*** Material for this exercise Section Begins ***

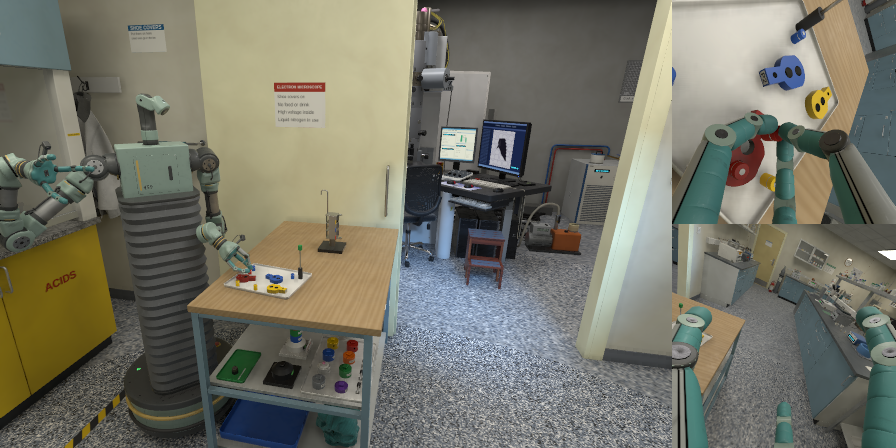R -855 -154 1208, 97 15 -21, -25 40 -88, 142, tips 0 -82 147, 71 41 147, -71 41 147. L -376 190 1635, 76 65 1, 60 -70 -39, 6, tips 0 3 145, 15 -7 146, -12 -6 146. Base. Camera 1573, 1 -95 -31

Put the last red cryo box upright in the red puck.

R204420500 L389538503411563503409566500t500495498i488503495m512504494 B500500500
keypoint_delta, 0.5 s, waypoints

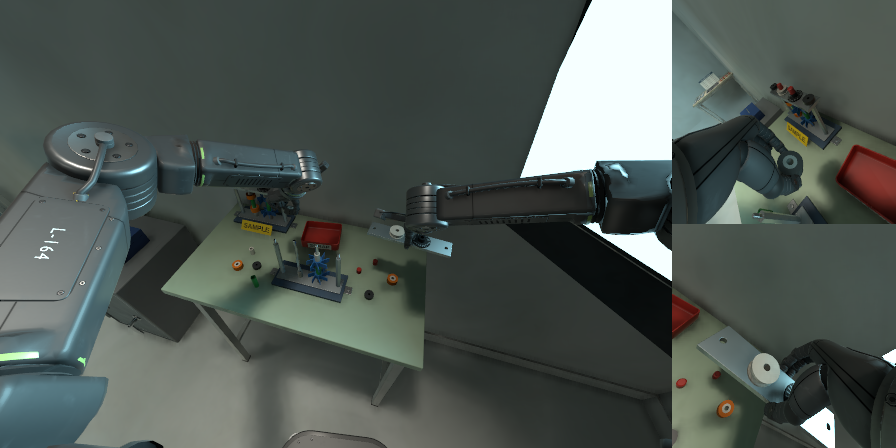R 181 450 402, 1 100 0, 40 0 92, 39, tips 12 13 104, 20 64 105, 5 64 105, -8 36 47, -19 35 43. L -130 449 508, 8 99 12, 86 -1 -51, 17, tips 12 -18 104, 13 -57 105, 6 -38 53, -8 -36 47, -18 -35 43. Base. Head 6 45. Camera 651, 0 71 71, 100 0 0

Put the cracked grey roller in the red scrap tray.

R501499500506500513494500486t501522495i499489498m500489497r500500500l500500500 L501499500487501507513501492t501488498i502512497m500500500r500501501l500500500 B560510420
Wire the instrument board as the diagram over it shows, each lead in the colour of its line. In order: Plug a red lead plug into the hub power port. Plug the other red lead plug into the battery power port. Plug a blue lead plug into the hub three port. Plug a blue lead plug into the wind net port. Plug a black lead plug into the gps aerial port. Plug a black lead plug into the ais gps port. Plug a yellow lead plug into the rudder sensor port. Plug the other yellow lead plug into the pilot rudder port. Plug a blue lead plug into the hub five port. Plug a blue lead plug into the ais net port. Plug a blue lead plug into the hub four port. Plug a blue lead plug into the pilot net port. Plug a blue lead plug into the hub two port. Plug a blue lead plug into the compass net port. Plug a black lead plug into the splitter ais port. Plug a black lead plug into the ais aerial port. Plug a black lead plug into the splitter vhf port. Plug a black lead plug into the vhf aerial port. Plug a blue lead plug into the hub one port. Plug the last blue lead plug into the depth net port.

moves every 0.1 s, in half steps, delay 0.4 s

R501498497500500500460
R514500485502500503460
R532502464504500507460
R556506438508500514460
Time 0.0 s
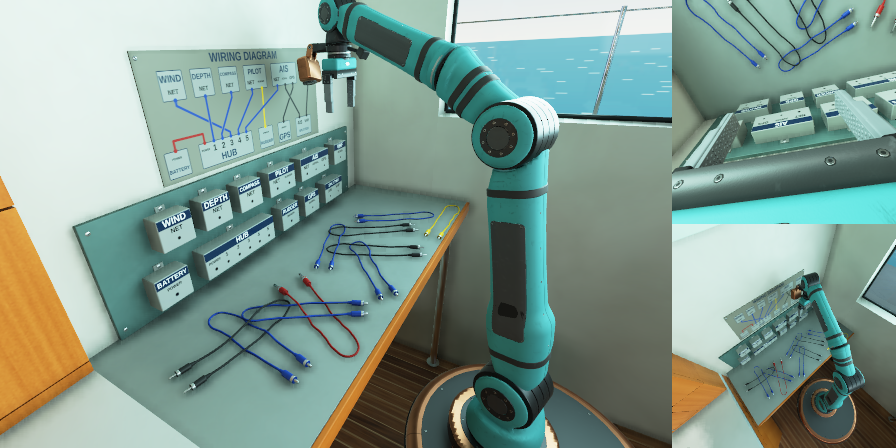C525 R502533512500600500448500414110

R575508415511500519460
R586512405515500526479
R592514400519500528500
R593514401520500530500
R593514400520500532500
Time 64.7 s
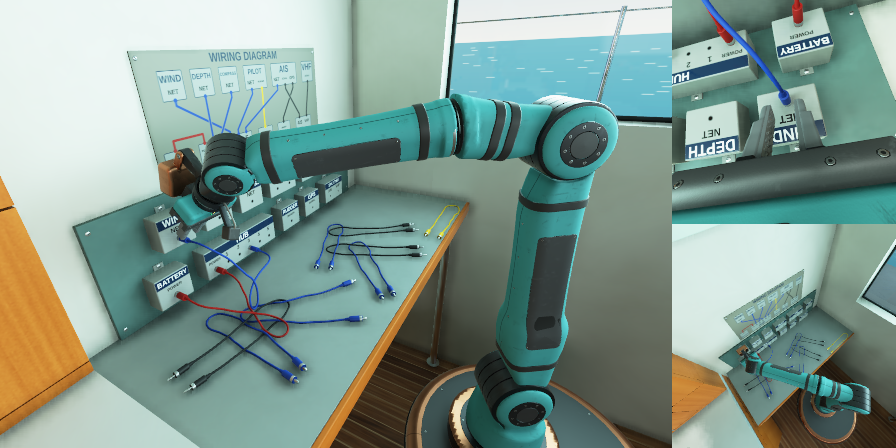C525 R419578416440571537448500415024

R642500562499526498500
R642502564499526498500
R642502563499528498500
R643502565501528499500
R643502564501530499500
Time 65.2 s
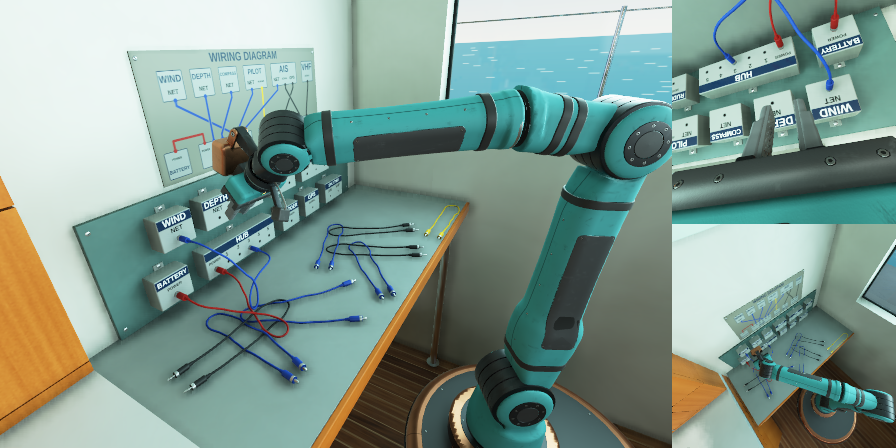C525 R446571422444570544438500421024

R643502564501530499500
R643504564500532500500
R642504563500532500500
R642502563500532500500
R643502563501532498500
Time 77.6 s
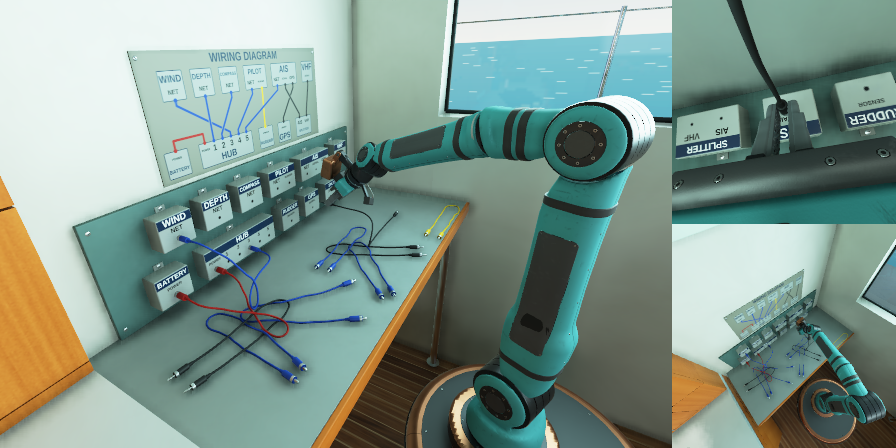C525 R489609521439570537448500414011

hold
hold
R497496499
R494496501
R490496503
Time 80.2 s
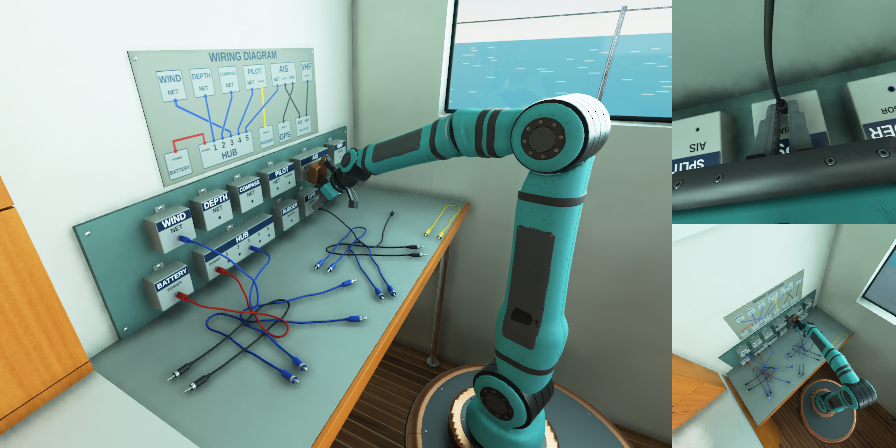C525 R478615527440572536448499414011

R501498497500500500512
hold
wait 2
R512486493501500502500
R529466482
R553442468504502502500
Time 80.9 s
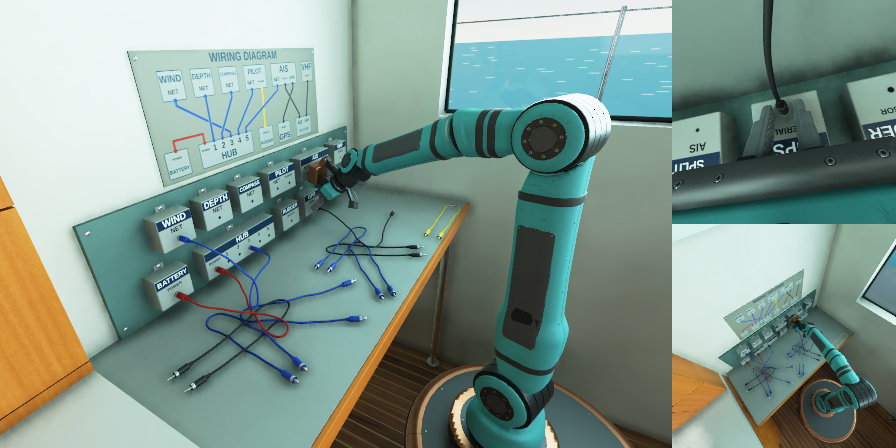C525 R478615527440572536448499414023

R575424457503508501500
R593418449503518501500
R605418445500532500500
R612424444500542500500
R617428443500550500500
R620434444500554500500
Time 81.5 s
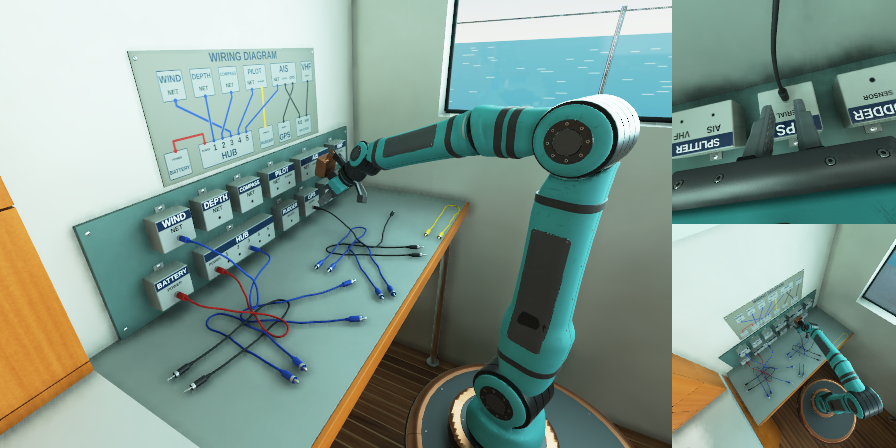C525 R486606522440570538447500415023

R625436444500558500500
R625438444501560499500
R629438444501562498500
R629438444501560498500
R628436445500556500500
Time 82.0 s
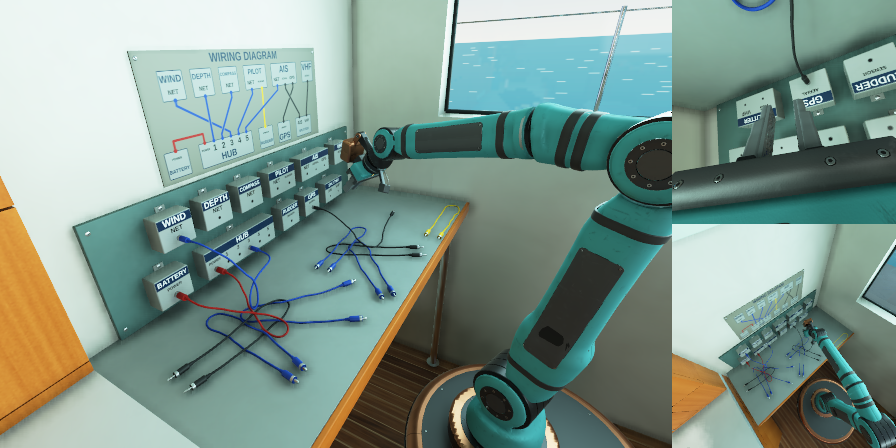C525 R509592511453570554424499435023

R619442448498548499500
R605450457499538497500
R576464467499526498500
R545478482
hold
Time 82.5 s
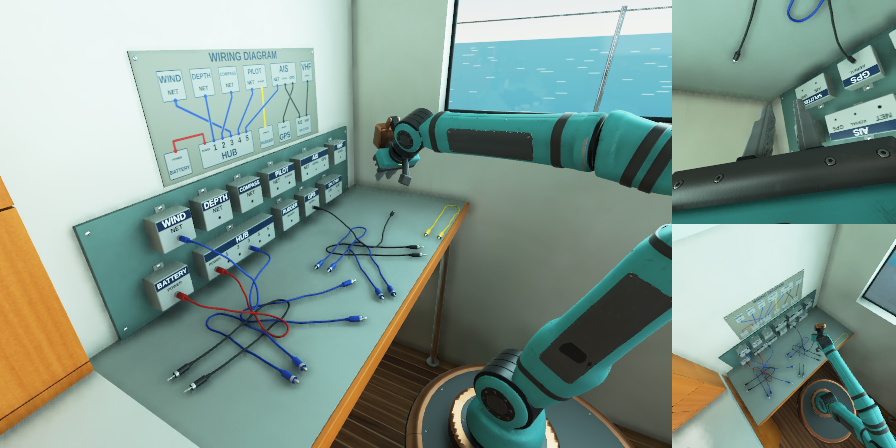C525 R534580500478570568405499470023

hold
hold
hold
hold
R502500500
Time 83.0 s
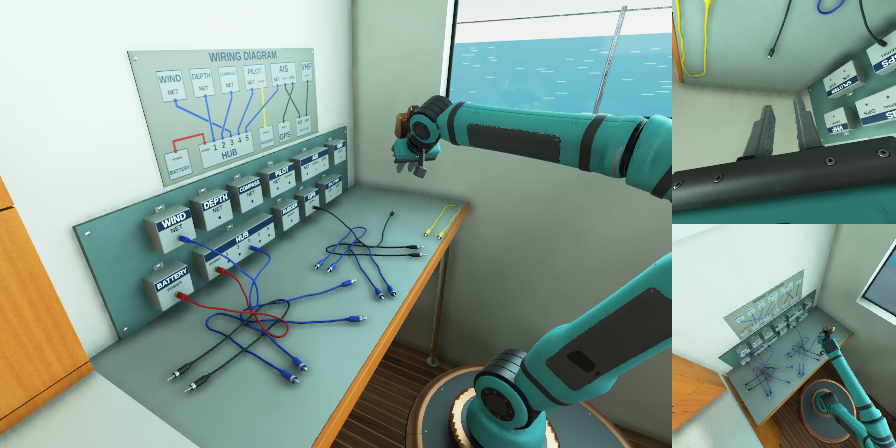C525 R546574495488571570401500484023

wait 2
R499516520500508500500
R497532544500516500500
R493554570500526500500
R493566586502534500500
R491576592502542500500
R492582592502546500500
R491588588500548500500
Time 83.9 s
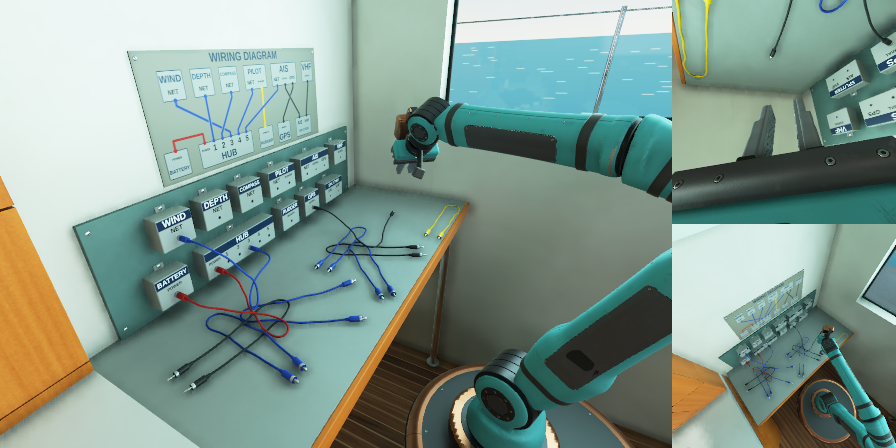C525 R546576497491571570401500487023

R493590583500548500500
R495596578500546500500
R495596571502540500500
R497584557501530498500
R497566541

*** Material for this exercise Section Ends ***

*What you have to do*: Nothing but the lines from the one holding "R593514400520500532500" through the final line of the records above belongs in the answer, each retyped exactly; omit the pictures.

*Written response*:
R593514400520500532500
Time 64.7 s
C525 R419578416440571537448500415024

R642500562499526498500
R642502564499526498500
R642502563499528498500
R643502565501528499500
R643502564501530499500
Time 65.2 s
C525 R446571422444570544438500421024

R643502564501530499500
R643504564500532500500
R642504563500532500500
R642502563500532500500
R643502563501532498500
Time 77.6 s
C525 R489609521439570537448500414011

hold
hold
R497496499
R494496501
R490496503
Time 80.2 s
C525 R478615527440572536448499414011

R501498497500500500512
hold
wait 2
R512486493501500502500
R529466482
R553442468504502502500
Time 80.9 s
C525 R478615527440572536448499414023

R575424457503508501500
R593418449503518501500
R605418445500532500500
R612424444500542500500
R617428443500550500500
R620434444500554500500
Time 81.5 s
C525 R486606522440570538447500415023

R625436444500558500500
R625438444501560499500
R629438444501562498500
R629438444501560498500
R628436445500556500500
Time 82.0 s
C525 R509592511453570554424499435023

R619442448498548499500
R605450457499538497500
R576464467499526498500
R545478482
hold
Time 82.5 s
C525 R534580500478570568405499470023

hold
hold
hold
hold
R502500500
Time 83.0 s
C525 R546574495488571570401500484023

wait 2
R499516520500508500500
R497532544500516500500
R493554570500526500500
R493566586502534500500
R491576592502542500500
R492582592502546500500
R491588588500548500500
Time 83.9 s
C525 R546576497491571570401500487023

R493590583500548500500
R495596578500546500500
R495596571502540500500
R497584557501530498500
R497566541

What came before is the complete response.